The experiments have been carried out with a group of 30 volunteers within an age bracket of 19-48 years. Each person performed six activities (WALKING, WALKING_UPSTAIRS, WALKING_DOWNSTAIRS, SITTING, STANDING, LAYING) wearing a smartphone (Samsung Galaxy S II) on the waist. Using its embedded accelerometer and gyroscope, we captured 3-axial linear acceleration and 3-axial angular velocity at a constant rate of 50Hz. The experiments have been video-recorded to label the data manually. The obtained dataset has been randomly partitioned into two sets, where 70% of the volunteers was selected for generating the training data and 30% the test data.

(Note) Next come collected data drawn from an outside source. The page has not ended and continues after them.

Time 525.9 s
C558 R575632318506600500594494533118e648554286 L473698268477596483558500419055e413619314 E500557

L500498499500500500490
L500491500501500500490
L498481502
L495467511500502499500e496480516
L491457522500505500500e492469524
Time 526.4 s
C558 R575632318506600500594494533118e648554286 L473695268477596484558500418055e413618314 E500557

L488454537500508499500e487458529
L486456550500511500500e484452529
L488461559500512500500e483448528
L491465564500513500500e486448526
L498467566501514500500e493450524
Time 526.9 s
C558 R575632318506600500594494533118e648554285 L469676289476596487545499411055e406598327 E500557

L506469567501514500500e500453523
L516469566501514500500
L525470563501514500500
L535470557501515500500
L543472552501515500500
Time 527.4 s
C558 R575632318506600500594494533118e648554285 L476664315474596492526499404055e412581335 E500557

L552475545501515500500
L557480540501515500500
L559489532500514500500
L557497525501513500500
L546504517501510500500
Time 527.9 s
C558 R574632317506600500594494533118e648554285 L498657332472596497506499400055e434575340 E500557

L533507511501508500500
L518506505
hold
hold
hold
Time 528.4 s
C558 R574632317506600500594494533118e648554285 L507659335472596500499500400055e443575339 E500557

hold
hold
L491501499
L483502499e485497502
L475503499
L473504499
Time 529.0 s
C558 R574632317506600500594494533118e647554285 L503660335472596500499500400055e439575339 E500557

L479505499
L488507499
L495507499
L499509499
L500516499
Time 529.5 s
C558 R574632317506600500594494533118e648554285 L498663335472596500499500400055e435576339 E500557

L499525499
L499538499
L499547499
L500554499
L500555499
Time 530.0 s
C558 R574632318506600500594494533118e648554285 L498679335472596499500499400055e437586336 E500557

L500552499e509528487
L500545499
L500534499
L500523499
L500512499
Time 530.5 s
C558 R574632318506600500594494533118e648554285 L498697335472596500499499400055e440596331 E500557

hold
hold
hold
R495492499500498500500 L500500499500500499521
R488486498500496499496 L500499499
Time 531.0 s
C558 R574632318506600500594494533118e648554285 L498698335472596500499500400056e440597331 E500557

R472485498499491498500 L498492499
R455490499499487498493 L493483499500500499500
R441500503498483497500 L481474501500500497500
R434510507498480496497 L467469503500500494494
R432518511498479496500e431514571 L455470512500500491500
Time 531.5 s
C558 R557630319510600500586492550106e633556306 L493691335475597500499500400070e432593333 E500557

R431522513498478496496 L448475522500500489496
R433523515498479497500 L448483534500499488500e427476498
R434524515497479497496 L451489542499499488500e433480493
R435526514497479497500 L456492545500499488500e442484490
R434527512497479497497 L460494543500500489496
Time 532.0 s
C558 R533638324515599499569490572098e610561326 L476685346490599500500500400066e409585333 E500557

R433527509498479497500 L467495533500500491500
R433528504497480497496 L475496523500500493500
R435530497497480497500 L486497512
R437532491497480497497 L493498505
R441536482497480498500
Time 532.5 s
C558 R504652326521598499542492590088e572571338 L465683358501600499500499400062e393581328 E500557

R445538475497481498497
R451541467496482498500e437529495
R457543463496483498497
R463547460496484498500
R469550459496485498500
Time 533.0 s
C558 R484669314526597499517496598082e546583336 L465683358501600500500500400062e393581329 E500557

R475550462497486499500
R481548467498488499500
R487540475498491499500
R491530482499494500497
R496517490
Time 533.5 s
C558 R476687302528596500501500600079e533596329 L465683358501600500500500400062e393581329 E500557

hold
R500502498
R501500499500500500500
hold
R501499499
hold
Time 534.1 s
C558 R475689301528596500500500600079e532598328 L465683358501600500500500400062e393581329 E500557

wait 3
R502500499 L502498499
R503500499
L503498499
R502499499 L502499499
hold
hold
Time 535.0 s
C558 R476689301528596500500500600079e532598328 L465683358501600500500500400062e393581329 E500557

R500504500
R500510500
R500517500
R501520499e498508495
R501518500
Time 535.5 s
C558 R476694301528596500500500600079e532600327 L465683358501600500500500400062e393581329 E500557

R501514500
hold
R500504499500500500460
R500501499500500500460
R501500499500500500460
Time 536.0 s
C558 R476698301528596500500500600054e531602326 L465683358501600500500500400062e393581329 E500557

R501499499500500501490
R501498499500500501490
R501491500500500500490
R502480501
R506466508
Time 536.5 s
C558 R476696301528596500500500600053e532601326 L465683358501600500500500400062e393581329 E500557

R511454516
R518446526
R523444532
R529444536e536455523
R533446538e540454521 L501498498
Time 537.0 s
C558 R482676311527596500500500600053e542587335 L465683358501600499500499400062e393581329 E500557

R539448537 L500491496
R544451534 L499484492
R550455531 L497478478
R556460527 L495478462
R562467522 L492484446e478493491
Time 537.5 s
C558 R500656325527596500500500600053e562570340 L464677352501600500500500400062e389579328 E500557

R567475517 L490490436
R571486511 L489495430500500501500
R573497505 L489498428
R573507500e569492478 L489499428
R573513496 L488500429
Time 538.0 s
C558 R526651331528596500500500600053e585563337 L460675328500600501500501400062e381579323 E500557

The sensor signals (accelerometer and gyroscope) were pre-processed by applying noise filters and then sampled in fixed-width sliding windows of 2.56 sec and 50% overlap (128 readings/window). The sensor acceleration signal, which has gravitational and body motion components, was separated using a Butterworth low-pass filter into body acceleration and gravity. The gravitational force is assumed to have only low frequency components, therefore a filter with 0.3 Hz cutoff frequency was used. From each window, a vector of features was obtained by calculating variables from the time and frequency domain.
The features selected for this database come from the accelerometer and gyroscope 3-axial raw signals tAcc-XYZ and tGyro-XYZ. These time domain signals (prefix 't' to denote time) were captured at a constant rate of 50 Hz. Then they were filtered using a median filter and a 3rd order low pass Butterworth filter with a corner frequency of 20 Hz to remove noise. Similarly, the acceleration signal was then separated into body and gravity acceleration signals (tBodyAcc-XYZ and tGravityAcc-XYZ) using another low pass Butterworth filter with a corner frequency of 0.3 Hz.
Subsequently, the body linear acceleration and angular velocity were derived in time to obtain Jerk signals (tBodyAccJerk-XYZ and tBodyGyroJerk-XYZ). Also the magnitude of these three-dimensional signals were calculated using the Euclidean norm (tBodyAccMag, tGravityAccMag, tBodyAccJerkMag, tBodyGyroMag, tBodyGyroJerkMag).
Finally a Fast Fourier Transform (FFT) was applied to some of these signals producing fBodyAcc-XYZ, fBodyAccJerk-XYZ, fBodyGyro-XYZ, fBodyAccJerkMag, fBodyGyroMag, fBodyGyroJerkMag. (Note the 'f' to indicate frequency domain signals).
These signals were used to estimate variables of the feature vector for each pattern:
'-XYZ' is used to denote 3-axial signals in the X, Y and Z directions.
[1] Davide Anguita, Alessandro Ghio, Luca Oneto, Xavier Parra and Jorge L. Reyes-Ortiz. Human Activity Recognition on Smartphones using a Multiclass Hardware-Friendly Support Vector Machine. International Workshop of Ambient Assisted Living (IWAAL 2012). Vitoria-Gasteiz, Spain. Dec 2012
| Variable | Description |
|---|---|
| x_test_data | Holds the data contained in the x_test file. |
| x_train_data | Holds the data contained in the x_train file. |
| y_test_data | Holds the data contained in the y_test file. |
| y_train_data | Holds the data contained in the y_train file. |
| subject_test_data | Holds the data contained in the subject_test file. |
| subject_train_date | Holds the data contained in the subject_test file. |
| features | Holds the information from the features file. |
| activity_labels | Holds the 6 different activities preformed. |
| xdata | Merged data set containing the x training and test sets. |
| ydata | Merged data set containing the y training and test sets. |
| subjectdata | Merged data set containing the subject training and test sets. |
| xdata_mean | Mean measurements from the x data set. |
| xdata_std | Standard Deviation measurements from the x data set. |
| dtable | Data table containing the cleaned data. |
| cleaned_data | Tidy data set with the average of each variable for each activity and each subject. |
- Read in all data from the given data set.
- Assign column headers to the x train and test data files using the features file.
- Merge the training and test sets into one data set
- Extract the mean and strandard deviation for each measuremant and add it to the merged data set.
- Add a column for SubjectID.
- Add a column for the activity with approiate names.
- Convert the data set into a data table
- Create a tidy data set with the average of each variable for each activity and each subject.
- Write the table to a text file.